Es gibt zwar noch Nachbarschaftsbasare, aber sie heißen nicht mehr so. Nichts kostet 100 Peseten , und sie haben sich einer fast unmöglichen Konkurrenz ausgesetzt gesehen . Online-Verkaufsplattformen bieten alles, was früher auch der Dollar-Store verkaufte, und noch mehr, und das rund um die Uhr und bequem, ohne dass man durch die mit Neonlicht gefüllten Gänge laufen muss. Wie kleine Geschenke von Ihrem früheren Ich kommen Woche für Woche Überraschungspakete zu Hause an , und während Sie auf der Couch liegen, scrollen Sie weiter auf Ihrem Handybildschirm, während die kleinen Geschenke für Ihr zukünftiges Ich konzipiert werden.

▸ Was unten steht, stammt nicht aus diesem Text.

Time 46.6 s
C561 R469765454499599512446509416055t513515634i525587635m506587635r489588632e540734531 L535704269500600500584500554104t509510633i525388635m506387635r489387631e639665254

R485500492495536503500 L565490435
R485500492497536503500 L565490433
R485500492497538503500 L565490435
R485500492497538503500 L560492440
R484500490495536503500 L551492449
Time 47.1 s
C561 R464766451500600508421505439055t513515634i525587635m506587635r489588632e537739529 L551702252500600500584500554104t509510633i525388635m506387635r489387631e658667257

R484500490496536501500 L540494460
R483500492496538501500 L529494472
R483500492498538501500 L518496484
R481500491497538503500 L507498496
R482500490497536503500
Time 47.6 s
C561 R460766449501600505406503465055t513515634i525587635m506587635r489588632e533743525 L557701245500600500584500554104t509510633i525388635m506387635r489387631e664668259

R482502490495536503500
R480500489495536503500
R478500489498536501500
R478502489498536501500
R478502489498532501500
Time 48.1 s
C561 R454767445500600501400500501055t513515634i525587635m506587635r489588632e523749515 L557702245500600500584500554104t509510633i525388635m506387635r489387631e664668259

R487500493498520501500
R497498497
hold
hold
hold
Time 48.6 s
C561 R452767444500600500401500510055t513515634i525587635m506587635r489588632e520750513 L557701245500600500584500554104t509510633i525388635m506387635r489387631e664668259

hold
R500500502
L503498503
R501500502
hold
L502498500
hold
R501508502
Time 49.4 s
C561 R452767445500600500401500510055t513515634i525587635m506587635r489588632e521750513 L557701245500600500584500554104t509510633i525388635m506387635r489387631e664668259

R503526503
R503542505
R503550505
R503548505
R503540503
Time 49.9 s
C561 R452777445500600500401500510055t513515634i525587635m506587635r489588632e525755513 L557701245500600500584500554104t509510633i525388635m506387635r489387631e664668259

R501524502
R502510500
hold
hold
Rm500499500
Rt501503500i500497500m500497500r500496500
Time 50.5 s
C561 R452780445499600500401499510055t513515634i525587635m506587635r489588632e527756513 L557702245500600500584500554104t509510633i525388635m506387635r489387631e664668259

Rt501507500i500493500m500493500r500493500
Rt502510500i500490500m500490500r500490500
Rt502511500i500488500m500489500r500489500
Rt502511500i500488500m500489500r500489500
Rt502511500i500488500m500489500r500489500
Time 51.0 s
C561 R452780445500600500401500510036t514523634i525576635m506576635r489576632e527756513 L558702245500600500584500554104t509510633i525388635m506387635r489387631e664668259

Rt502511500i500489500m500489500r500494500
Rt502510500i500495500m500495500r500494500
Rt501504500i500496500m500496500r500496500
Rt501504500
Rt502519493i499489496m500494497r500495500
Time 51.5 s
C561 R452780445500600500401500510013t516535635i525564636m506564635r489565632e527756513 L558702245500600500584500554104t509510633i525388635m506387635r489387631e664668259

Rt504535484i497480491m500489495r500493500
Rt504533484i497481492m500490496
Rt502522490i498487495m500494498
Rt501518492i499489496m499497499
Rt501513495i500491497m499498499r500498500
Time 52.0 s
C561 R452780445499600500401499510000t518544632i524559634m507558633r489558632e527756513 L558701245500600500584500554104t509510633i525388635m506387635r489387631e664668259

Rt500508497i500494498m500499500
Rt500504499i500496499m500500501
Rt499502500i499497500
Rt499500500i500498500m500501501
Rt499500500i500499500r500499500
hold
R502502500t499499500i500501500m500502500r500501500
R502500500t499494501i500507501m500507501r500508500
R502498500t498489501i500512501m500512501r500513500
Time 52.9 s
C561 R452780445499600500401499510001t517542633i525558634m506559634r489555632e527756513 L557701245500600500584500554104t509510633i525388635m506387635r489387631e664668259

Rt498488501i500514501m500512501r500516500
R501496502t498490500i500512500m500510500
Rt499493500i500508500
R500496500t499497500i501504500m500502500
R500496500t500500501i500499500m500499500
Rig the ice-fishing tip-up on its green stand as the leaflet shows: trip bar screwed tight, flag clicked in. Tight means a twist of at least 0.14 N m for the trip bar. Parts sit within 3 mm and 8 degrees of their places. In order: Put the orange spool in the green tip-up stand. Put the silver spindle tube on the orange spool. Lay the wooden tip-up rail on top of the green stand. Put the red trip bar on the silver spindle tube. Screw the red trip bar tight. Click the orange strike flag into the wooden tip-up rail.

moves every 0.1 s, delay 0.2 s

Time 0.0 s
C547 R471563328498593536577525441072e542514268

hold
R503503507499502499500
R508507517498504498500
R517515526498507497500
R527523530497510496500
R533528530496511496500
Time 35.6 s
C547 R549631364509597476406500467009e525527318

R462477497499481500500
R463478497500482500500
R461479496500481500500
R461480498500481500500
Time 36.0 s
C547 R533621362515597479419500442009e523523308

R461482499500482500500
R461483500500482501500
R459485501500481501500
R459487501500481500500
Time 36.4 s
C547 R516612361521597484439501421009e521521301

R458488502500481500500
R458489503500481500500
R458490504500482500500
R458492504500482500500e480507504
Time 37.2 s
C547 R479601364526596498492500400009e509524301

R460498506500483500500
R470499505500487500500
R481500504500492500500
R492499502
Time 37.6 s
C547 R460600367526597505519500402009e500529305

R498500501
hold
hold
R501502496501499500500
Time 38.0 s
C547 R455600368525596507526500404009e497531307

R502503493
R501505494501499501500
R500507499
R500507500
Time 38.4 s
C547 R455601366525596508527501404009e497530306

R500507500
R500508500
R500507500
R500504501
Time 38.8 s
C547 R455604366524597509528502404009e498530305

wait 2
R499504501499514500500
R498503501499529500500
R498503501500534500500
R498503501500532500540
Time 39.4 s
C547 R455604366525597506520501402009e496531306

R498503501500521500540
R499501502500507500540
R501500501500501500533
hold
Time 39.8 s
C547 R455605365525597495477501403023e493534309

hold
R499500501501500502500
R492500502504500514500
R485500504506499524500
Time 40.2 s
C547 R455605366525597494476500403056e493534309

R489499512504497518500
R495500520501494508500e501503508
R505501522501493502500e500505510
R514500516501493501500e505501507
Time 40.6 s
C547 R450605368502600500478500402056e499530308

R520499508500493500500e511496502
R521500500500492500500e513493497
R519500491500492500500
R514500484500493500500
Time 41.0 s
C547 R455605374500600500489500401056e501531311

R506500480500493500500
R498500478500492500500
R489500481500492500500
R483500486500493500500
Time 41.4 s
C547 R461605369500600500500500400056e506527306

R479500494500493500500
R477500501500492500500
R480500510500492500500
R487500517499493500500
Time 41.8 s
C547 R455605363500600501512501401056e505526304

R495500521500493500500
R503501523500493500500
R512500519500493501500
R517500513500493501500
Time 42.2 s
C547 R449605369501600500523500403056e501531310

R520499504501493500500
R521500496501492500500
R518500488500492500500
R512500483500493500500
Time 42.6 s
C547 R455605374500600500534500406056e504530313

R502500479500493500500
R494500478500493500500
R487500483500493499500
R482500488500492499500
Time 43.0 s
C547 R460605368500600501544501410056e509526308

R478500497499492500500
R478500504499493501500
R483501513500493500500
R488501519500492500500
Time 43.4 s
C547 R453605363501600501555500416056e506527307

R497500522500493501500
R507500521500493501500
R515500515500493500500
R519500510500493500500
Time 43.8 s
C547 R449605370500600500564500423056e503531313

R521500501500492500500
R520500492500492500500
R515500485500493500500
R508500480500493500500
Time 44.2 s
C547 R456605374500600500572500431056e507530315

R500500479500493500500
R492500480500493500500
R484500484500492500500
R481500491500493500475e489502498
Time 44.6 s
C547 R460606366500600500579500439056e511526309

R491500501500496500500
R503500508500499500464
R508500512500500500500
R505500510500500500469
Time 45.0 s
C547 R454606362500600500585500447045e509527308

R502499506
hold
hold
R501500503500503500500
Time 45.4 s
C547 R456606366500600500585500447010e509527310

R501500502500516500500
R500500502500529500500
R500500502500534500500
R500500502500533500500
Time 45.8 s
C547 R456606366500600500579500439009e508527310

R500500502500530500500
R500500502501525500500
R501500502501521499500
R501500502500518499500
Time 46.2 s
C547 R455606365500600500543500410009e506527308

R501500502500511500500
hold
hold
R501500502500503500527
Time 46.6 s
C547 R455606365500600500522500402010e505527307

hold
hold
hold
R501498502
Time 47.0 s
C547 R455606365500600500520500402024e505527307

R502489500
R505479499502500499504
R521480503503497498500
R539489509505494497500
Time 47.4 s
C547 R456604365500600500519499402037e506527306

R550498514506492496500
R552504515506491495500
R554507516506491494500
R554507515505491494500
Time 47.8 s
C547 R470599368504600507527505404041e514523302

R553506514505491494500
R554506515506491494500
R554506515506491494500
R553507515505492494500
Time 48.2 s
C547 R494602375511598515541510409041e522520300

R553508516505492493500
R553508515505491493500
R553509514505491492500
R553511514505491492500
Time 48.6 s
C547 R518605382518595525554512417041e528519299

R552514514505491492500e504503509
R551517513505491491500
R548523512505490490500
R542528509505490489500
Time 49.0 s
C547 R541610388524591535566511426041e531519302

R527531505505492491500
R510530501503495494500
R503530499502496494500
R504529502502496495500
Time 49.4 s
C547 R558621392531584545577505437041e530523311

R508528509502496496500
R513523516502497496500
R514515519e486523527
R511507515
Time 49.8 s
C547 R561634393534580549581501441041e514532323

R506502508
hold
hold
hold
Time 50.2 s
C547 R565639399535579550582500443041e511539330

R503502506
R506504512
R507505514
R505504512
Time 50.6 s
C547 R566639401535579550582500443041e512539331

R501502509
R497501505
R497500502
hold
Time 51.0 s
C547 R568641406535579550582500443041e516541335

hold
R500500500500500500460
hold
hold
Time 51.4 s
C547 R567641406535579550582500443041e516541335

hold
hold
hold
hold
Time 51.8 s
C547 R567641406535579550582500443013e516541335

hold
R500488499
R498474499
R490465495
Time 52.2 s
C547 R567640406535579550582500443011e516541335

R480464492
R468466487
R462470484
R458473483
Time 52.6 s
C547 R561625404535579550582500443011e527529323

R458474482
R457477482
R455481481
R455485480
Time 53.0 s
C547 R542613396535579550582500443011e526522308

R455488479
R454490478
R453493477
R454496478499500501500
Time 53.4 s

Zuerst war es Amazons Bequemlichkeit, dann AliExpresss Schnäppchen , dann Sheins Größenauswahl und jetzt Temus Exzess . Denn genau das ist es, was die riesige chinesische Einzelhandelsplattform darstellt: ein Übermaß an Rabatten, Volumen, Emissionen und Zwanghaftigkeit. Souk-Schmuckstücke, die auf keiner Einkaufsliste – geschweige denn auf der Wunschliste – stehen , mit dem Ziel, die Träume der Verbraucher zu erfüllen, die für diese Wegwerffantasien zwischen einem und zehn Euro bezahlen.
Der Slogan sagt alles: Temu, shoppe wie ein Millionär. Im Englischen ist die Werbung sogar noch schlimmer; dort wird das Wort „Milliardär“ verwendet. Sie wissen schon, dieser neue Stamm des Giervirus , der die Menschheit erst 1916 befiel, als der Ölmagnat John D. Rockefeller die unaussprechliche Zahl erreichte und zu einer populären mythologischen Figur wurde, deren Name so synonym für Reichtum ist wie Midas für Gold. Der Milliardär ist die ultimative Form des Erfolgs, eine Art von Überfluss, den der Rest von uns – selbst einfache Millionäre – nicht begreifen kann.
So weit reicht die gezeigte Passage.